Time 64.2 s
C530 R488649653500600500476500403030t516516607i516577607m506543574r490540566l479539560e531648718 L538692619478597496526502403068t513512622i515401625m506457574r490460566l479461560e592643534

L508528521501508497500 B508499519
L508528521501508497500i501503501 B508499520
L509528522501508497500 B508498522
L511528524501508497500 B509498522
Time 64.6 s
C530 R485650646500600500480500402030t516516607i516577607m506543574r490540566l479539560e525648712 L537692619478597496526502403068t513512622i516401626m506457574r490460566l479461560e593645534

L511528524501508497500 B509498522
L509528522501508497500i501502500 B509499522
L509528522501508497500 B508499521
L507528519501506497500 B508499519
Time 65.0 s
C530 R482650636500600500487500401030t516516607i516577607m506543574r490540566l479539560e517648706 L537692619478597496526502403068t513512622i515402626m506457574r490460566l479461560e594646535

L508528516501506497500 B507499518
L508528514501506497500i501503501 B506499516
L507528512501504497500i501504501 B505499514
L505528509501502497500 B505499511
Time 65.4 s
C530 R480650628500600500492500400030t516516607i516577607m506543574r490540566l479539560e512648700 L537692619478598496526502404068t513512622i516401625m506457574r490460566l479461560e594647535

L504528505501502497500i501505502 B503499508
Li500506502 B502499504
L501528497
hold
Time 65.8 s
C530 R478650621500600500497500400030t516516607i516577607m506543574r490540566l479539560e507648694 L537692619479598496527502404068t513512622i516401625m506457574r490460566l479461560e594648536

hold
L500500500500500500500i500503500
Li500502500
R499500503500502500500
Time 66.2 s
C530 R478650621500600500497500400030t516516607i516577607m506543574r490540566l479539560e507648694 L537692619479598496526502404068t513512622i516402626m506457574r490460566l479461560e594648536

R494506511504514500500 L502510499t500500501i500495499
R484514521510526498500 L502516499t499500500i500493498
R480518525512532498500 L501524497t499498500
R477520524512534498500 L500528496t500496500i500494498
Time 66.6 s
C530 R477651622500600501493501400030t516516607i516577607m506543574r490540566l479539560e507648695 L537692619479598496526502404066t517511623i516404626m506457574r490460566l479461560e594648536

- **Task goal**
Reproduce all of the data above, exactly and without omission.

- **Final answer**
Time 64.2 s
C530 R488649653500600500476500403030t516516607i516577607m506543574r490540566l479539560e531648718 L538692619478597496526502403068t513512622i515401625m506457574r490460566l479461560e592643534

L508528521501508497500 B508499519
L508528521501508497500i501503501 B508499520
L509528522501508497500 B508498522
L511528524501508497500 B509498522
Time 64.6 s
C530 R485650646500600500480500402030t516516607i516577607m506543574r490540566l479539560e525648712 L537692619478597496526502403068t513512622i516401626m506457574r490460566l479461560e593645534

L511528524501508497500 B509498522
L509528522501508497500i501502500 B509499522
L509528522501508497500 B508499521
L507528519501506497500 B508499519
Time 65.0 s
C530 R482650636500600500487500401030t516516607i516577607m506543574r490540566l479539560e517648706 L537692619478597496526502403068t513512622i515402626m506457574r490460566l479461560e594646535

L508528516501506497500 B507499518
L508528514501506497500i501503501 B506499516
L507528512501504497500i501504501 B505499514
L505528509501502497500 B505499511
Time 65.4 s
C530 R480650628500600500492500400030t516516607i516577607m506543574r490540566l479539560e512648700 L537692619478598496526502404068t513512622i516401625m506457574r490460566l479461560e594647535

L504528505501502497500i501505502 B503499508
Li500506502 B502499504
L501528497
hold
Time 65.8 s
C530 R478650621500600500497500400030t516516607i516577607m506543574r490540566l479539560e507648694 L537692619479598496527502404068t513512622i516401625m506457574r490460566l479461560e594648536

hold
L500500500500500500500i500503500
Li500502500
R499500503500502500500
Time 66.2 s
C530 R478650621500600500497500400030t516516607i516577607m506543574r490540566l479539560e507648694 L537692619479598496526502404068t513512622i516402626m506457574r490460566l479461560e594648536

R494506511504514500500 L502510499t500500501i500495499
R484514521510526498500 L502516499t499500500i500493498
R480518525512532498500 L501524497t499498500
R477520524512534498500 L500528496t500496500i500494498
Time 66.6 s
C530 R477651622500600501493501400030t516516607i516577607m506543574r490540566l479539560e507648695 L537692619479598496526502404066t517511623i516404626m506457574r490460566l479461560e594648536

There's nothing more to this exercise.